Слуга, делавший вид, будто с напряженным вниманием вникает в эту пламенную тираду, ехидно заметил:
– Насколько моему жалкому уму доступны сокровища вашего великолепного красноречия, уснащенного пышными оборотами в азиатском вкусе, вы, ваша доблестнейшая милость, воспылали страстью к какому-то юному бутончику! Иначе говоря – влюбились, как самый обыкновенный смертный!
– Ты прав, – небрежно согласился Матамор. – На это раз ты угодил в самую середку мишени, Скапен, из чего можно заключить, что для слуги смекалка у тебя недюжинная. Да, я проявил слабость и теперь влюблен. Но не бойся – это не поколеблет мою отвагу. Я не Самсон, чтобы позволить женщине остричь себя, и не Геракл, чтобы сидеть за прялкой перед Омфалой. Ха! Пусть бы Далила только попробовала коснуться моих волос! А Омфале осталось бы только одно – покорно стаскивать с меня сапоги да, может, чистить от пыли мой плащ, словно шкуру Немейского льва…

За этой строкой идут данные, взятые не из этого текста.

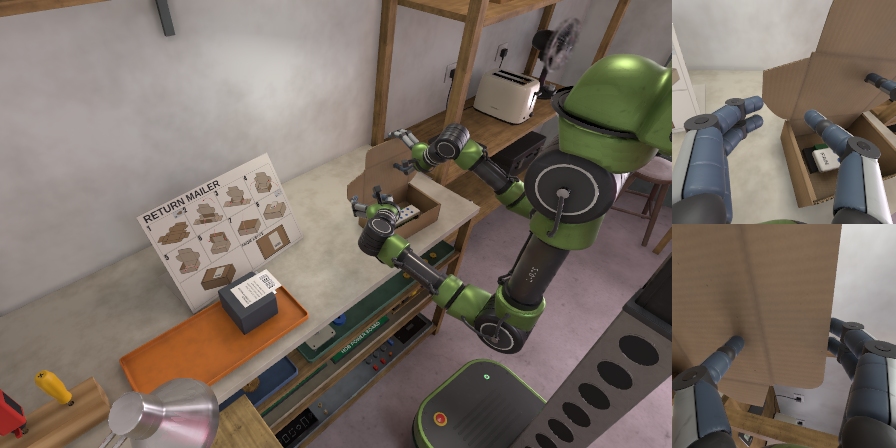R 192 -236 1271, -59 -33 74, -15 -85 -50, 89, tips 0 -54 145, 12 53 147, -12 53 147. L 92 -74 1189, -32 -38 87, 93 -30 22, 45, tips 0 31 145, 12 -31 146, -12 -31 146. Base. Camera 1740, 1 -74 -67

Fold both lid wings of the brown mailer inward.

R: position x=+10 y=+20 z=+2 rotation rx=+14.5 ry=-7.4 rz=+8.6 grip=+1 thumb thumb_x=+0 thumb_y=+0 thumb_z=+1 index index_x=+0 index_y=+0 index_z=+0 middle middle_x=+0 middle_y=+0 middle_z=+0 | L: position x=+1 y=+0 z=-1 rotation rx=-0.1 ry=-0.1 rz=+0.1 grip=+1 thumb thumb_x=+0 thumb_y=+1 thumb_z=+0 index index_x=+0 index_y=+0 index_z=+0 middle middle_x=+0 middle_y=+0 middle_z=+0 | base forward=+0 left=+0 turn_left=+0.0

Знаешь ли, Скапен, однажды в часы раздумий, меня посетила одна мысль, довольно обидная для столь отважного сердца: да, я поставил на колени род человеческий, сразив многих и многих, но это коснулось лишь одной его половины. Другая половина – женщины, создания беззащитные – ускользнула от моей власти. Посуди сам: слыханное ли дело рубить им головы, руки и ноги или рассекать пополам до пояса, как я обычно поступаю с врагами-мужчинами? Галантность не предусматривает такого обращения с дамами. Впрочем, мне достаточно покорности их сердец, безоговорочной капитуляции души и расправы над их добродетелью. Число покоренных мною дам превышает количество песчинок на морском берегу и звезд на небе, я вожу за собой четыре сундука с любовными записками, письмами и пространными посланиями, сплю на тюфяке, набитом черными, русыми, рыжими и белокурыми локонами, которыми повсюду одаривали меня возлюбленные. Со мной кокетничала сама богиня Юнона, но я отверг ее, ибо счел изрядно перезревшей за время бессмертия! Но все эти победы для меня не имеют цены, как никому не нужен лавровый венок, в котором недостает хотя бы одного листка. Прелестная Изабелла смеет мне противиться! Разумеется, любые преграды только разжигают страсть, но этакую дерзость я не могу стерпеть и поэтому требую, чтобы она сама, моля о пощаде и помиловании, принесла мне на серебряном блюде золотые ключи от своего сердца. Ступай же Скапен, заставь эту твердыню капитулировать! Даю ей три минуты на размышления!